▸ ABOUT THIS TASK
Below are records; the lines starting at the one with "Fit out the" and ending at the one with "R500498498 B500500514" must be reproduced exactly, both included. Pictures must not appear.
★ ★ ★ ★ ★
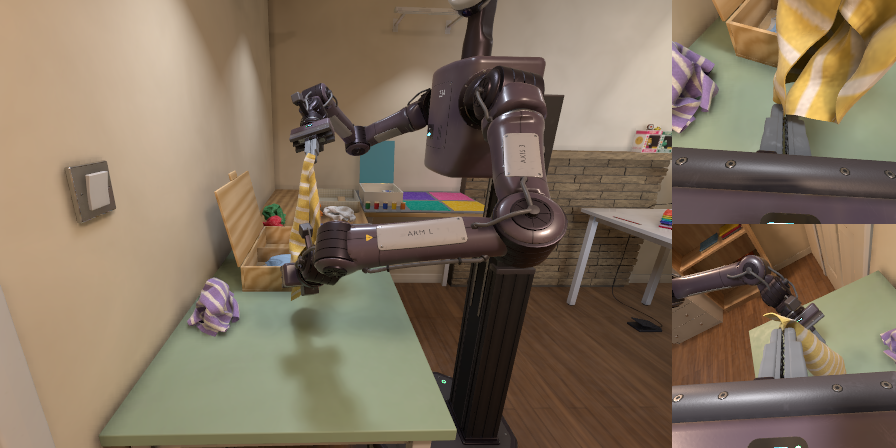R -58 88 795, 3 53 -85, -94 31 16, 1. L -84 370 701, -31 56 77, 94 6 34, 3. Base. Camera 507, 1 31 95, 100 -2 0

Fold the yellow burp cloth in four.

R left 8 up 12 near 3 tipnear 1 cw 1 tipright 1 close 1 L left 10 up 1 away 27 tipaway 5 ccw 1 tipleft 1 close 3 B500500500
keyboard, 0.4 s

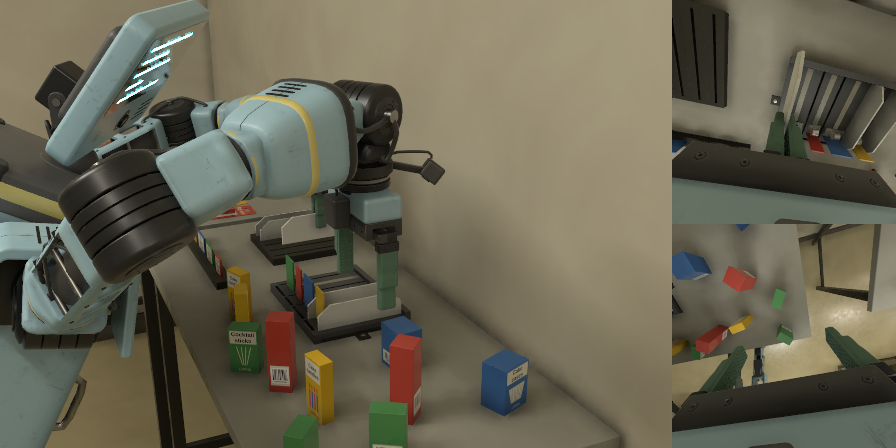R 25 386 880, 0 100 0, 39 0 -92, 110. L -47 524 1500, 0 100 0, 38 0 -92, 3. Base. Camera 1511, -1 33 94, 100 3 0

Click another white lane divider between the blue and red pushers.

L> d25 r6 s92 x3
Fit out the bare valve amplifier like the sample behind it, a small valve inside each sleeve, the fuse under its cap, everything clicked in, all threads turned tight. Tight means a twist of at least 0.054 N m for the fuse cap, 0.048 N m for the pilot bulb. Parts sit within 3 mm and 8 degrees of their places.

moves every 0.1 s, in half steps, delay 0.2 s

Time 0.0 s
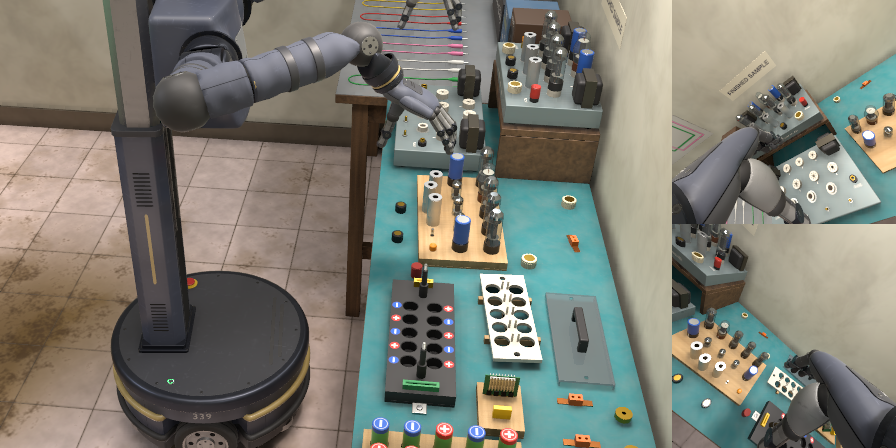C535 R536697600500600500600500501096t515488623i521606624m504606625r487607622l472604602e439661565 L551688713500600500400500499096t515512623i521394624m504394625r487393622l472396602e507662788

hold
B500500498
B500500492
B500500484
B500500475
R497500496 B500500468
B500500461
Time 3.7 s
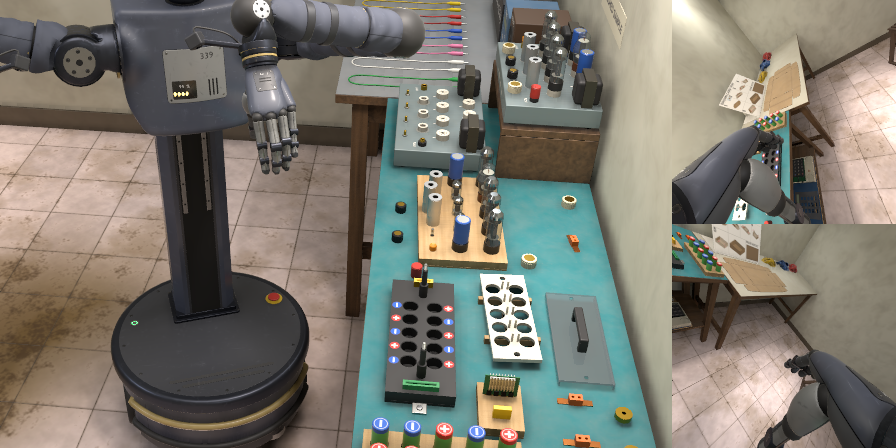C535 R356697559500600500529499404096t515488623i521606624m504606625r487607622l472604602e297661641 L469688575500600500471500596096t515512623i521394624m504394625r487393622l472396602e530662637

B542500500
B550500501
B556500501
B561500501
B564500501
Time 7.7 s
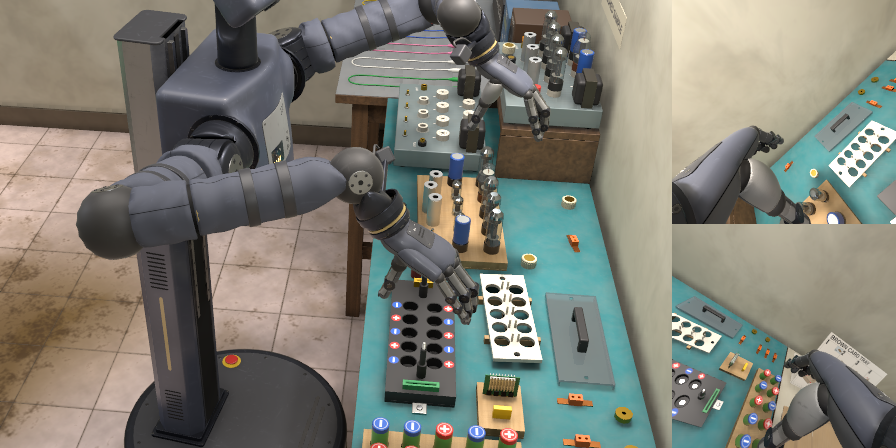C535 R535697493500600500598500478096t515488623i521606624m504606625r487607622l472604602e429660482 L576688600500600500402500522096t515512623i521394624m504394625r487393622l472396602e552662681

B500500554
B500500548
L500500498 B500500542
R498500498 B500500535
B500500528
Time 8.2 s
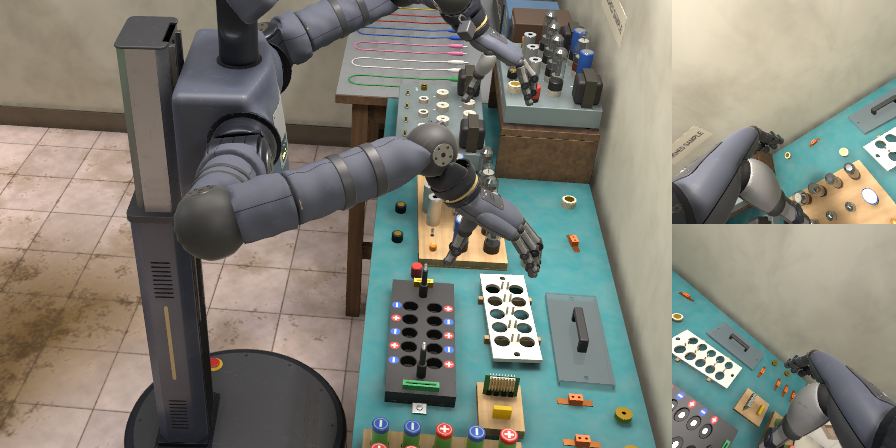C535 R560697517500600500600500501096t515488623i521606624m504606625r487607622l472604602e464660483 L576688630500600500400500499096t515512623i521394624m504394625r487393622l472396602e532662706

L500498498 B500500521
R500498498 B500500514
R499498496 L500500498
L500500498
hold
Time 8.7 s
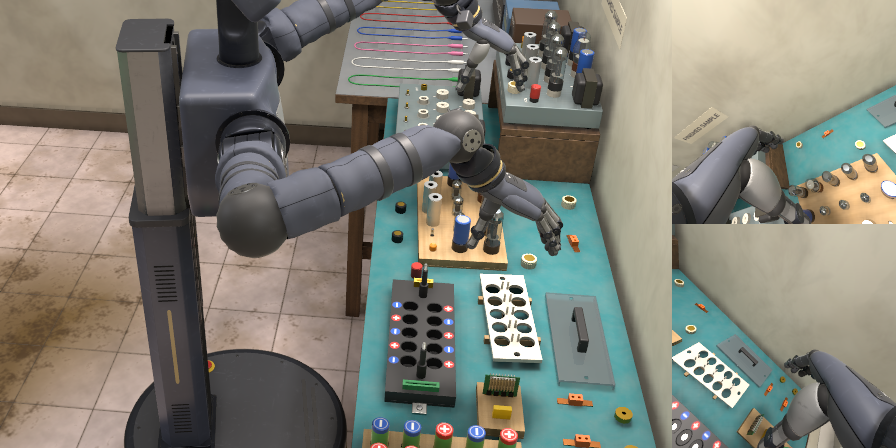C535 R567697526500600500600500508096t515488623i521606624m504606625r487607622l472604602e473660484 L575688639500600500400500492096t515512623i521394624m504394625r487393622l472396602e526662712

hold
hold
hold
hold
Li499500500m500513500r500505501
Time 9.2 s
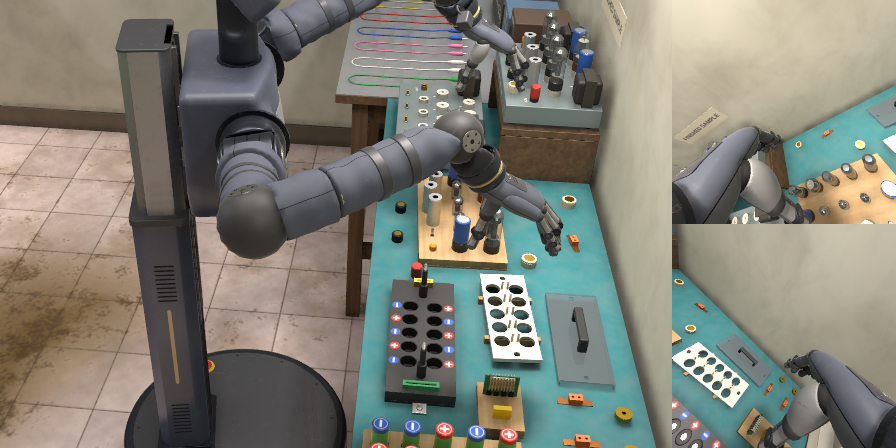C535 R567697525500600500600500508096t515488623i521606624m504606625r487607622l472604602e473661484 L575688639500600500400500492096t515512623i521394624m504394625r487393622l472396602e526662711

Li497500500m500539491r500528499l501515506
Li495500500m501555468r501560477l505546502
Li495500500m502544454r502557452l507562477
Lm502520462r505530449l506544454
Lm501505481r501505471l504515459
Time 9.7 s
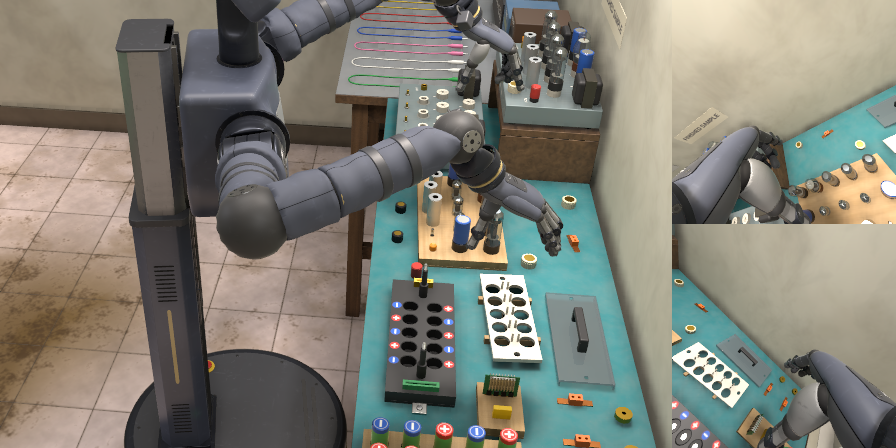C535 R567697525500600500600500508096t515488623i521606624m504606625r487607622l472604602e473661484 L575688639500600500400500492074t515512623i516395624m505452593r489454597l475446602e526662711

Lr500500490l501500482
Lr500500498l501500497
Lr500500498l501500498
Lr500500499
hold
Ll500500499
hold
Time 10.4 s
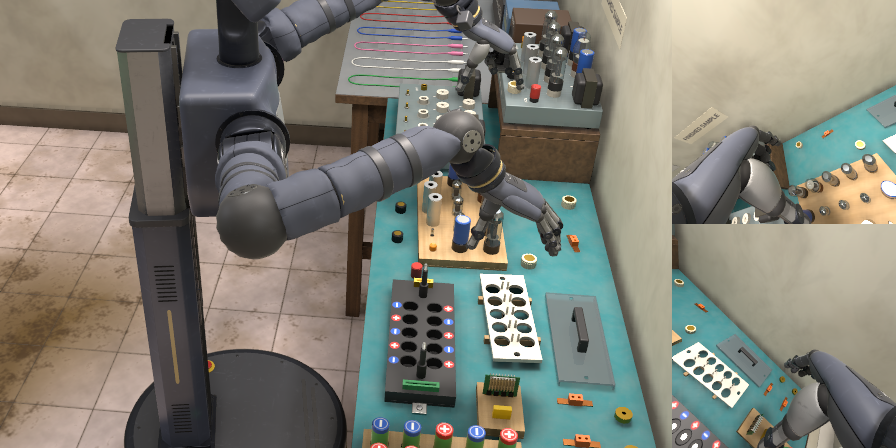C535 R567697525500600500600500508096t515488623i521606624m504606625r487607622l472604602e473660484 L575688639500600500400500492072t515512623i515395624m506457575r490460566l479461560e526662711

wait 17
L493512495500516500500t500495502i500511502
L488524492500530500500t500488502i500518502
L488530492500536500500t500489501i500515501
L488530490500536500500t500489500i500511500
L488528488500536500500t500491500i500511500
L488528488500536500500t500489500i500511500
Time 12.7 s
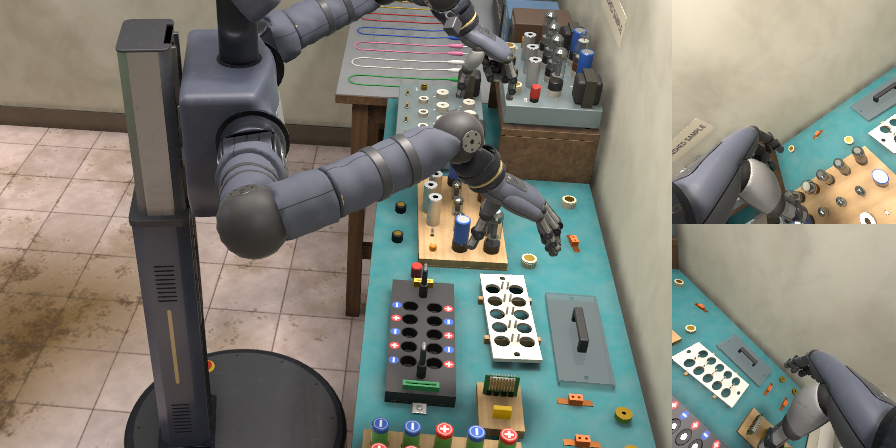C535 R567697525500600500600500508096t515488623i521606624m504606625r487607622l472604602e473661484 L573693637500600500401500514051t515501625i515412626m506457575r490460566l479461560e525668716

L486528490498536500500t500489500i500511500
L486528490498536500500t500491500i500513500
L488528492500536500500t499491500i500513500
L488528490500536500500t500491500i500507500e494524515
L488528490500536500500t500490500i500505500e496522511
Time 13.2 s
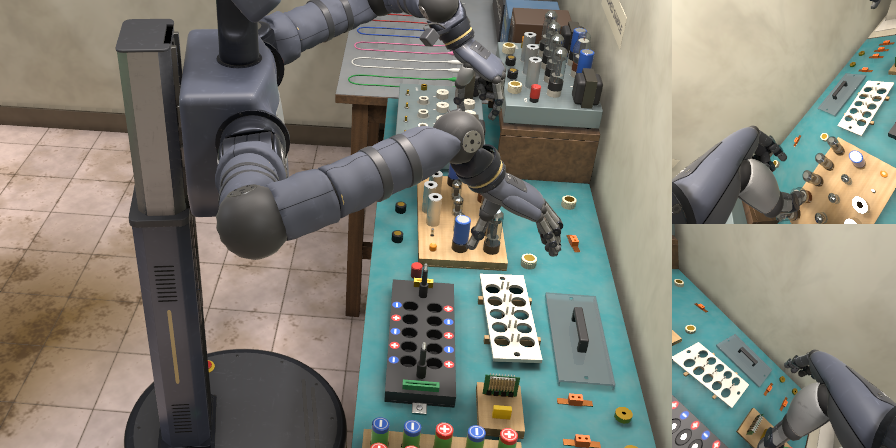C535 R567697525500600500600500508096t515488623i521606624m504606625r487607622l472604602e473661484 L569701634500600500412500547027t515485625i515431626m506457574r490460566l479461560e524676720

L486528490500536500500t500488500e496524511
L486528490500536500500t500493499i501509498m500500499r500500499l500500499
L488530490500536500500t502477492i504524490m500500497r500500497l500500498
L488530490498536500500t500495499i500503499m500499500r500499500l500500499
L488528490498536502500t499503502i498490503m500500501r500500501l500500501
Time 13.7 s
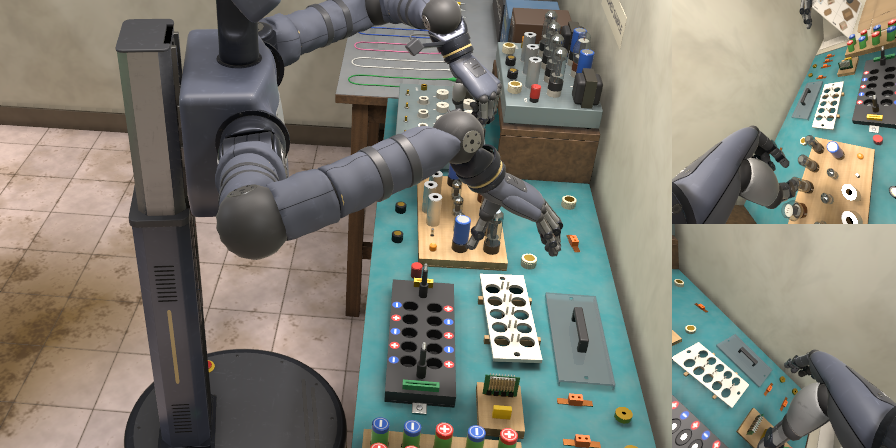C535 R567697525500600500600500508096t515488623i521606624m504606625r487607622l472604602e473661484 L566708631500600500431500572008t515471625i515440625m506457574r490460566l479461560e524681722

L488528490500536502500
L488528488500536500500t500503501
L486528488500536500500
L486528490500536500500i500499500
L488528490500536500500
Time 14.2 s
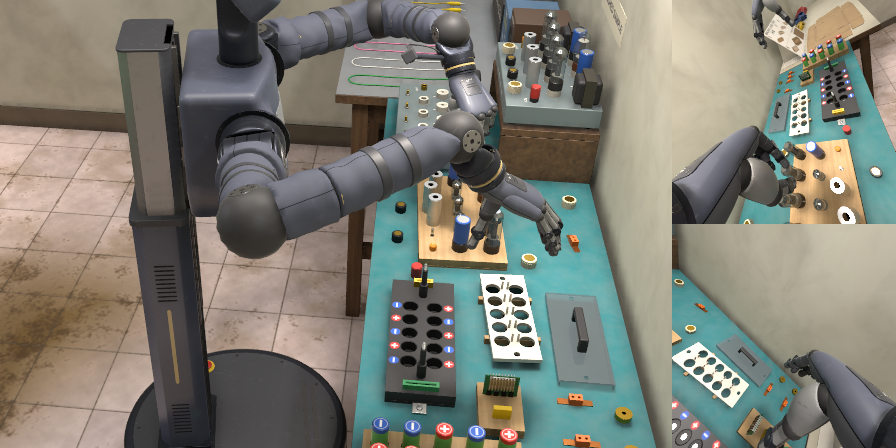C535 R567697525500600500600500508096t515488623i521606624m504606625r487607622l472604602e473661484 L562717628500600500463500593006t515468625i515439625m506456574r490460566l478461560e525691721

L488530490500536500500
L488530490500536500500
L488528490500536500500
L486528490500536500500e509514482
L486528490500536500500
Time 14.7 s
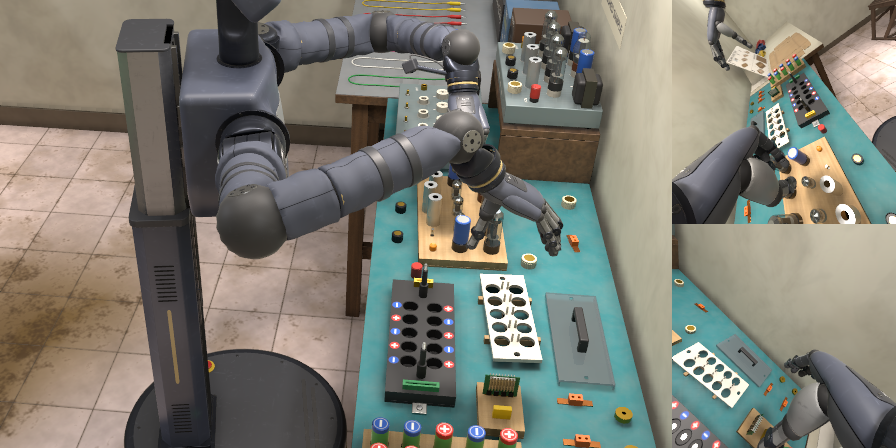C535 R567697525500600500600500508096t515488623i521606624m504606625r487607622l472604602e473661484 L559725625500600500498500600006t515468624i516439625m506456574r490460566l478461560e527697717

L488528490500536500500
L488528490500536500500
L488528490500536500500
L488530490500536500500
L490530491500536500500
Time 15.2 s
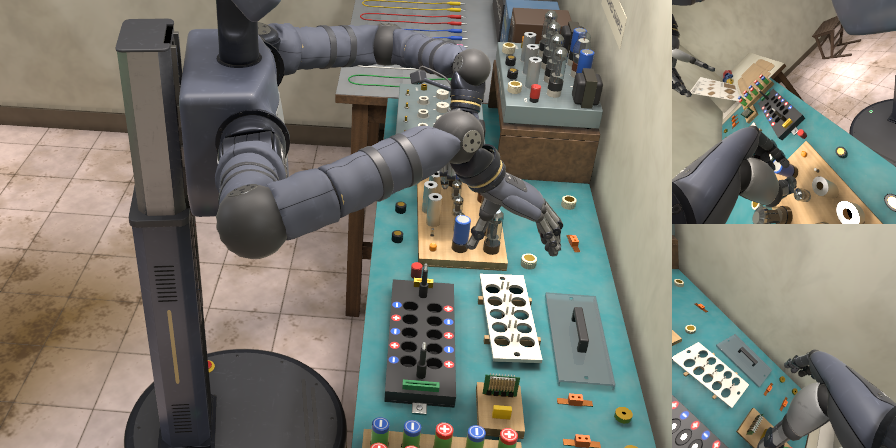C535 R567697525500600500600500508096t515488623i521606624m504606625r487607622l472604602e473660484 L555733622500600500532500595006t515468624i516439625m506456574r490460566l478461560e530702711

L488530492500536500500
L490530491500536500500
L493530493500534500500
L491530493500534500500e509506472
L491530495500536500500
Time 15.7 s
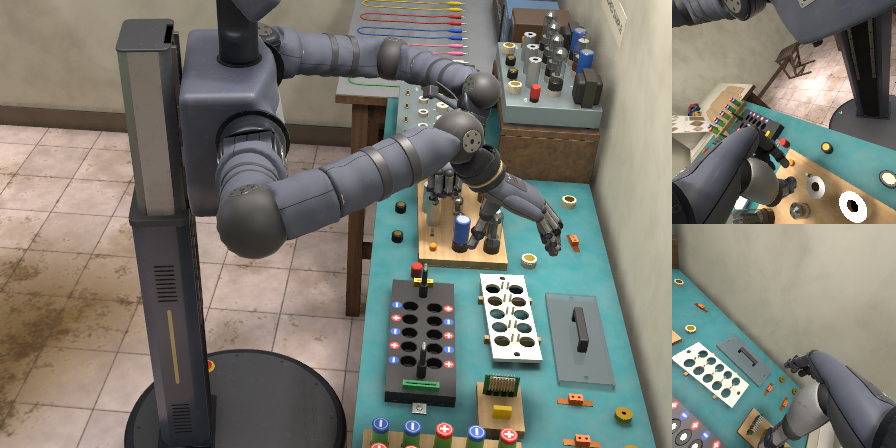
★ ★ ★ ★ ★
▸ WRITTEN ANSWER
Fit out the bare valve amplifier like the sample behind it, a small valve inside each sleeve, the fuse under its cap, everything clicked in, all threads turned tight. Tight means a twist of at least 0.054 N m for the fuse cap, 0.048 N m for the pilot bulb. Parts sit within 3 mm and 8 degrees of their places.

moves every 0.1 s, in half steps, delay 0.2 s

Time 0.0 s
C535 R536697600500600500600500501096t515488623i521606624m504606625r487607622l472604602e439661565 L551688713500600500400500499096t515512623i521394624m504394625r487393622l472396602e507662788

hold
B500500498
B500500492
B500500484
B500500475
R497500496 B500500468
B500500461
Time 3.7 s
C535 R356697559500600500529499404096t515488623i521606624m504606625r487607622l472604602e297661641 L469688575500600500471500596096t515512623i521394624m504394625r487393622l472396602e530662637

B542500500
B550500501
B556500501
B561500501
B564500501
Time 7.7 s
C535 R535697493500600500598500478096t515488623i521606624m504606625r487607622l472604602e429660482 L576688600500600500402500522096t515512623i521394624m504394625r487393622l472396602e552662681

B500500554
B500500548
L500500498 B500500542
R498500498 B500500535
B500500528
Time 8.2 s
C535 R560697517500600500600500501096t515488623i521606624m504606625r487607622l472604602e464660483 L576688630500600500400500499096t515512623i521394624m504394625r487393622l472396602e532662706

L500498498 B500500521
R500498498 B500500514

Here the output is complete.